The slaves who fled to British lines, however, were not innoculated, and were less military help than otherwise they might have been since they sickened and died by the hundreds, creating a medical and humanitarian crisis for the British Army from beginning to end of the Revolution. Smallpox's long incubation period meant that someone infected with Variola could be working normally one day and collapsed in agony 24 hours later. Those who moved in the wake of the British Army simply transported the epidemic along with the cannon and the baggage train. The inevitable drain on supplies, and the burden on the Army, lead to the (probably inescapable) decision by Cornwallis to abandon slave volunteers and followers, promises of freedom notwithstanding. In August of 1780, Cornwallis complained: "Our consumption of provisions is considerably increased by a number of refugees lately come to us, and by negroes that are employed in different branches of the public service". [Pages 129-130] And so they were turned out, and the closer to the end at Yorktown the more who were left to their fate.
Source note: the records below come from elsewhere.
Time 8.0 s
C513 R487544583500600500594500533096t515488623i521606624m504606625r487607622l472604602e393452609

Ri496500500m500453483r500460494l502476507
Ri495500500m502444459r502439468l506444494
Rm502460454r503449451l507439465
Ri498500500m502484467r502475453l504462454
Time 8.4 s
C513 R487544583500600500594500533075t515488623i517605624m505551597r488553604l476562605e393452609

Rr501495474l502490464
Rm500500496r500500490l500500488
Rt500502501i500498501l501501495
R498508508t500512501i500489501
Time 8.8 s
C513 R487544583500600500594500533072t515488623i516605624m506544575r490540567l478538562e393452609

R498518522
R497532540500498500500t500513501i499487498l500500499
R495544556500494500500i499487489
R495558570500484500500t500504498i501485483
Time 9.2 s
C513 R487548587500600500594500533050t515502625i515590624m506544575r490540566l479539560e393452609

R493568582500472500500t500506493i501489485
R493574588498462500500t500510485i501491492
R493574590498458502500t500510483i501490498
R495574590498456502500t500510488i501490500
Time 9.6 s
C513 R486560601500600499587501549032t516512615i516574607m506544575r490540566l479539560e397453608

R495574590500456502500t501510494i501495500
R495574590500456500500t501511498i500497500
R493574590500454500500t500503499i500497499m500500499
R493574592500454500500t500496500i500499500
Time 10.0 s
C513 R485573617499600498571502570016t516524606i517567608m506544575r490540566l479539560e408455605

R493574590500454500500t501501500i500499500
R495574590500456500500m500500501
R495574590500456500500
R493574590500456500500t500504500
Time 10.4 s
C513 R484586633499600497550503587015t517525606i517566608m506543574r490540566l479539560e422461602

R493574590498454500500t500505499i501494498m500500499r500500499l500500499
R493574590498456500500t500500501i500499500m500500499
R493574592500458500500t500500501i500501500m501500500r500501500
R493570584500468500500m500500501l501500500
General O'Hara was appalled; so were some of the Hessians. [Page 130; O'Hara's heroic rebuke to Cornwallis is quoted in the footnote.] Thomas Jefferson estimated that of the "thirty thousand Virginia slaves he believed had joined the British 'about 27,000 died of the small pox and camp fever.'" [Page 131]
The years' long continuous contagion had an interesting side effect: the tendency to assume that the arrival of smallpox in a given area was a deliberate policy of the enemy. Fenn describes rumors of calculated infection, ranging from soldiers in Quebec in 1776 to information passed by Congressman Josiah Bartlett in 1777 to fellow delegate William Whipple: "It seems their design is, this Spring to spread the small pox through the country". [Page 91] "They" being the inevitable amorphous but omniscient enemy of all mass plots: "Leading New Hampshire patriots were 'certainly concerned and we have reason to think most of the Tories in New England are in the plan.'" [Page 91, Bartlett's letter to Whipple] Lord Dunmore, on his way out of Virginia and into infamy, was accused of deliberately spreading smallpox, too [page 91]. This sort of paranoid delusion would have a long extension into the future, reappearing in the ivy halls of academe as Americans deliberately infecting Indians with smallpox rather than the British and the evil, lurking Tories intentionally infecting Colonists.
Fenn's book is a chilling, depressing and fascinating narrative, well researched and immensely well written. Unlike many current academic works, it is straight forward, unpolitical and in the service of no theory. Pox Americana is what history books should be and often are not. It has only one fault, which cannot be attributed to the author or the subject: it is simply not possible for those of us used to life in a world where even doctors have never seen someone suffer and die from epidemic disease to understand the fear, the grief or the stench of a long gone world where a virus and not George III was the real king.